- Founders' Newsletter
- Posts
- CAC
CAC
Founders Newsletter | Issue 57
There's growing chatter in the DTC community that A/B testing can drive up your CAC and, because of that, testing is bad.
I'm far from an ads expert, but I do think the conclusion people are drawing is wrong.
And it feels wrong in a way that impacts growth: Even if A/B testing raises your CAC, that tells you almost nothing about whether your testing program is working.
The math makes this clearer than any argument I can make in writing.
Say you're running a test and you send 400,000 visitors to it, backed by $600,000 in ad spend. Because you're splitting traffic evenly, each variant gets 200,000 visitors and $300,000 in spend. The cost to get a visitor to your site is effectively the same for both groups — the ad auction doesn't know which landing page they're heading to.
| Control | Variant A | Variant B price ↑ | |
| Test setup | |||
| Total visitors | 400,000 | ||
| Total ad spend | $600,000 | ||
| Per variant | |||
| Traffic split | 50% | 50% | 50% |
| Visitors | 200,000 | 200,000 | 200,000 |
| Ad spend allocated | $300,000 | $300,000 | $300,000 |
| Conversion rate | 2.00% | 2.50% | 1.80% |
| AOV | $100 | $90 | $120 |
| COGS + fulfillment / order | $15.00 | $14.50 | $15.00 |
| Outcomes | |||
| Total orders | 4,000 | 5,000 | 3,600 |
| Total revenue | $400,000 | $450,000 | $432,000 |
| Total gross profit | $340,000 | $377,500 | $378,000 |
| Revenue per visitor | $2.00 | $2.25 | $2.16 |
| Gross profit per visitor | $1.70 | $1.89 | $1.89 |
| The metric everyone watches | |||
| CAC | $75.00 | $60.00 ↓ | $83.33 ↑ |
| The metrics that actually matter | |||
| Total contribution after CAC | $40,000 | $77,500 ↑ | $78,000 ↑ |
| Contribution / order | $10.00 | $15.50 ↑ | $21.67 ↑ |
Variant A converts at a higher rate and generates more total revenue and gross profit on the same ad spend. CAC drops from $75 to $60. This looks like a clean win by every conventional measure.

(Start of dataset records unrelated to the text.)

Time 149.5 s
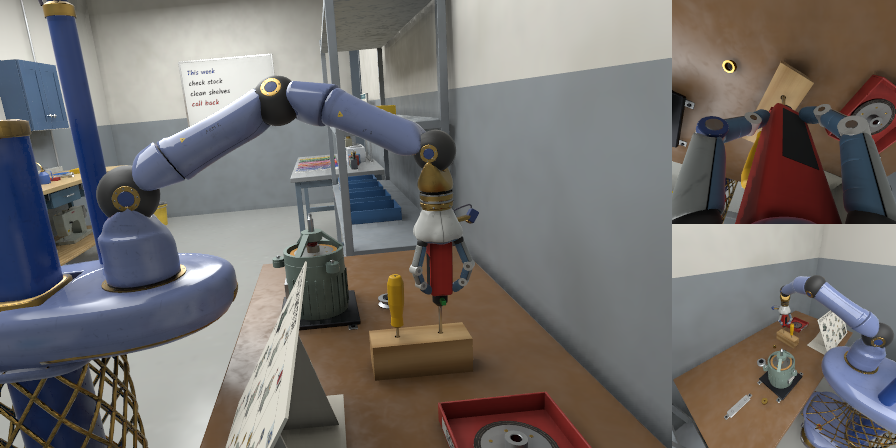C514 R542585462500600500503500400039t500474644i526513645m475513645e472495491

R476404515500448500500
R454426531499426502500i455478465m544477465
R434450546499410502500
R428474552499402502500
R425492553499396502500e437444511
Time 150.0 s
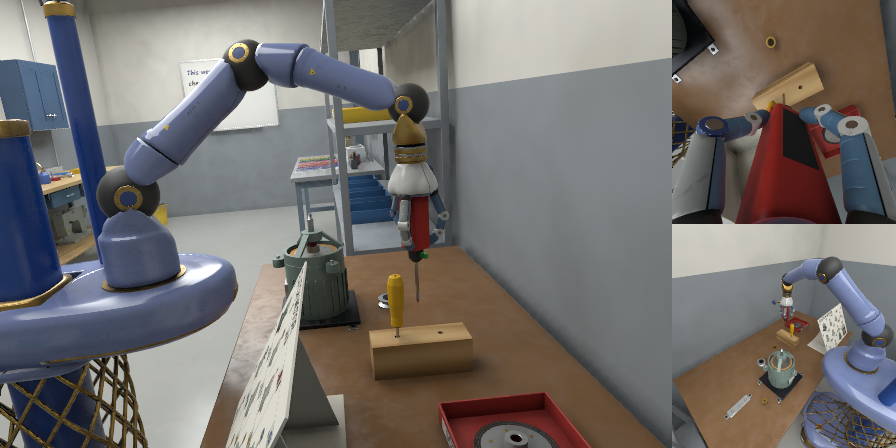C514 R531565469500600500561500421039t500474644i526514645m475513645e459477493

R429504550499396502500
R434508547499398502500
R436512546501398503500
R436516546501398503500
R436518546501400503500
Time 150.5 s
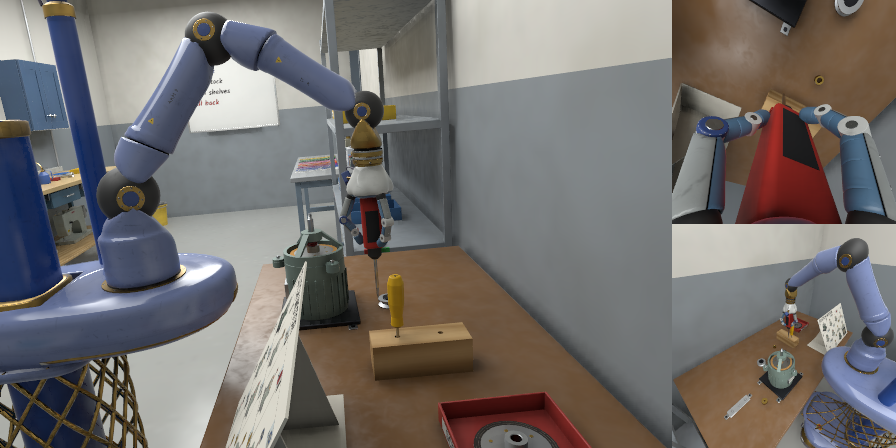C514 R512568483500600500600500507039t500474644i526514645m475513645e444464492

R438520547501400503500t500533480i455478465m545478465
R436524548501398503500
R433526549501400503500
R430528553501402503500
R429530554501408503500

But now look at variant B. Our AOV is 20% higher than the control (driven by higher prices) and conversion rate drops to 1.8% — fewer people buy. CAC goes up to $83, which is the worst we see in this example.
What actually happened, though, is that gross profit per visitor hit $1.90 and total contribution after CAC hit $78,000, both higher than either alternative. Contribution per order is $21.67, nearly double the control.
So, while your CAC went up, you made more money per customer, more efficiently.
This is the ratio that actually matters: gross profit per dollar of ad spend.
CAC is a downstream abstraction of it, and a misleading one when conversion rate and AOV move in opposite directions, which is exactly what happens when you test prices or high-conviction page redesigns.
If you can make more gross profit per dollar of ad spend, then you can spend more money to acquire more customers.
Dave Rekuc, a long-time customer of Intelligems, illustrated this for me a few years ago. He found an offer that increased gross margin by 5%, and then took that efficiency and allocated it into his advertising budget, allowing him to reach a larger audience and acquire more customers faster. And because he was acquiring more customers faster, those gross profit dollars were growing at a faster rate, meaning his ad budget was growing, too.
He called it a compounding win. This is what testing can deliver.
So, yes, some of your gains may get eaten up by higher CAC, but in many cases plenty of your gains will be left over. And that leftover is now money you have to increase your budget and grow faster.